Second, your rename behavior will lead to bugs now and forever: open-write-close-rename will work just fine on a running system, and there’s a good chance it’ll appear to work even if the developer takes the unusual step of testing during a system crash. Because this sequence will seem to work just fine most of the time, plenty of programs will have hidden data-loss bugs. That’s not a world I want to live in.

Third, there’s the issue of API parsimony. Your semantics change rename from a hard to misuse API to one that’s very prone to misuse. See http://ozlabs.org/~rusty/index.cgi/tech/2008-03-30.html (”How Do I Make This Hard to Misuse?”) and http://ozlabs.org/~rusty/index.cgi/tech/2008-04-01.html (”What If I Don’t Actually Like My Users?”).
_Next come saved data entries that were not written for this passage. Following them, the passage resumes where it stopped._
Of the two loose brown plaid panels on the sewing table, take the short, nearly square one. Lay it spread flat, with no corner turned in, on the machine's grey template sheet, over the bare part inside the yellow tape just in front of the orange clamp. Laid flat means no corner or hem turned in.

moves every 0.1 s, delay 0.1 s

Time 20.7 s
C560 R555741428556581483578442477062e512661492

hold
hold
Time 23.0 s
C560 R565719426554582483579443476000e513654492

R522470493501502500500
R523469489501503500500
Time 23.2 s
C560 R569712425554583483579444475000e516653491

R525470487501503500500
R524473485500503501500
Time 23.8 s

On that scale, you’ve moved rename from a very good 7 (”the obvious use is (probably) the correct one”) to an appalling -5 (”do it right and it will sometimes break at runtime”).

On a running system, of course, a rename is atomic with respect to both the filename and its contents — otherwise it’d be useless. Under your semantics, however, you’ve effectively made rename without fsync a useless and dangerous, yet very conceptually tempting operation. Scolding application programmers to insert fsync calls will lead to confusion and frustration: fsync, as “make the data hit the disk now” doesn’t have anything conceptually to do with atomic replacement except as an arcane filesystem implementation detail. Anything that appears to work in the typical case, but that does something dangerous in special corner cases, is broken by design.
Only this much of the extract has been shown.